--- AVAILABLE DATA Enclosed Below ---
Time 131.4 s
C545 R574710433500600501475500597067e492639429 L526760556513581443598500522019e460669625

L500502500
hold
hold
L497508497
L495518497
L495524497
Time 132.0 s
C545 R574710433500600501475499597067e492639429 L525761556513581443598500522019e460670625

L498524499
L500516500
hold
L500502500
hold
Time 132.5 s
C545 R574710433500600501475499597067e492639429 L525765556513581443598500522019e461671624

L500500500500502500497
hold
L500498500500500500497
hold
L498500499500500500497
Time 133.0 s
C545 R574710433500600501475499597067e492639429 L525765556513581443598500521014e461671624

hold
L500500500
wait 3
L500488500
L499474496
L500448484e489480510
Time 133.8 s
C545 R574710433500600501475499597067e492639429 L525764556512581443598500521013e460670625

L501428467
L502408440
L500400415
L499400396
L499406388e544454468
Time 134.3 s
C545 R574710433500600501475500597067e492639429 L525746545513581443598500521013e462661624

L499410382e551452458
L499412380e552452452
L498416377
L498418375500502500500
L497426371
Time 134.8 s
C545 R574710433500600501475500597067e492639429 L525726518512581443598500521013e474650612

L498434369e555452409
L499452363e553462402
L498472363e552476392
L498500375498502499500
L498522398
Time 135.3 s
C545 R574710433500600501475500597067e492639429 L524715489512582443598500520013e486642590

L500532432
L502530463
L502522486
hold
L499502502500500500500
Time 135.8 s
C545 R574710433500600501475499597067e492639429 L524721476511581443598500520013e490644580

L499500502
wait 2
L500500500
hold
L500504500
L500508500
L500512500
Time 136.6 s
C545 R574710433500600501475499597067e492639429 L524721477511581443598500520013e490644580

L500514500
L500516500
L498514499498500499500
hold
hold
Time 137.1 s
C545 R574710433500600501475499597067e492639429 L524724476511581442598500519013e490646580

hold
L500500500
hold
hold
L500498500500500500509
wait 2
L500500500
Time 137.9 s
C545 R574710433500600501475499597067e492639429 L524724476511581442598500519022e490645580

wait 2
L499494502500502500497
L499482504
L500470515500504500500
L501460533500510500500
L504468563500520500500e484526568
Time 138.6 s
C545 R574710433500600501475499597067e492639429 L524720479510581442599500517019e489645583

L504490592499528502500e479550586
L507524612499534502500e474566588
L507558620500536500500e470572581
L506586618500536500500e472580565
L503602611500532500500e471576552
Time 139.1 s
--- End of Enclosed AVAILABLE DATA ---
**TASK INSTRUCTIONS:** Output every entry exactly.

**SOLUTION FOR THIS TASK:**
Time 131.4 s
C545 R574710433500600501475500597067e492639429 L526760556513581443598500522019e460669625

L500502500
hold
hold
L497508497
L495518497
L495524497
Time 132.0 s
C545 R574710433500600501475499597067e492639429 L525761556513581443598500522019e460670625

L498524499
L500516500
hold
L500502500
hold
Time 132.5 s
C545 R574710433500600501475499597067e492639429 L525765556513581443598500522019e461671624

L500500500500502500497
hold
L500498500500500500497
hold
L498500499500500500497
Time 133.0 s
C545 R574710433500600501475499597067e492639429 L525765556513581443598500521014e461671624

hold
L500500500
wait 3
L500488500
L499474496
L500448484e489480510
Time 133.8 s
C545 R574710433500600501475499597067e492639429 L525764556512581443598500521013e460670625

L501428467
L502408440
L500400415
L499400396
L499406388e544454468
Time 134.3 s
C545 R574710433500600501475500597067e492639429 L525746545513581443598500521013e462661624

L499410382e551452458
L499412380e552452452
L498416377
L498418375500502500500
L497426371
Time 134.8 s
C545 R574710433500600501475500597067e492639429 L525726518512581443598500521013e474650612

L498434369e555452409
L499452363e553462402
L498472363e552476392
L498500375498502499500
L498522398
Time 135.3 s
C545 R574710433500600501475500597067e492639429 L524715489512582443598500520013e486642590

L500532432
L502530463
L502522486
hold
L499502502500500500500
Time 135.8 s
C545 R574710433500600501475499597067e492639429 L524721476511581443598500520013e490644580

L499500502
wait 2
L500500500
hold
L500504500
L500508500
L500512500
Time 136.6 s
C545 R574710433500600501475499597067e492639429 L524721477511581443598500520013e490644580

L500514500
L500516500
L498514499498500499500
hold
hold
Time 137.1 s
C545 R574710433500600501475499597067e492639429 L524724476511581442598500519013e490646580

hold
L500500500
hold
hold
L500498500500500500509
wait 2
L500500500
Time 137.9 s
C545 R574710433500600501475499597067e492639429 L524724476511581442598500519022e490645580

wait 2
L499494502500502500497
L499482504
L500470515500504500500
L501460533500510500500
L504468563500520500500e484526568
Time 138.6 s
C545 R574710433500600501475499597067e492639429 L524720479510581442599500517019e489645583

L504490592499528502500e479550586
L507524612499534502500e474566588
L507558620500536500500e470572581
L506586618500536500500e472580565
L503602611500532500500e471576552
Time 139.1 s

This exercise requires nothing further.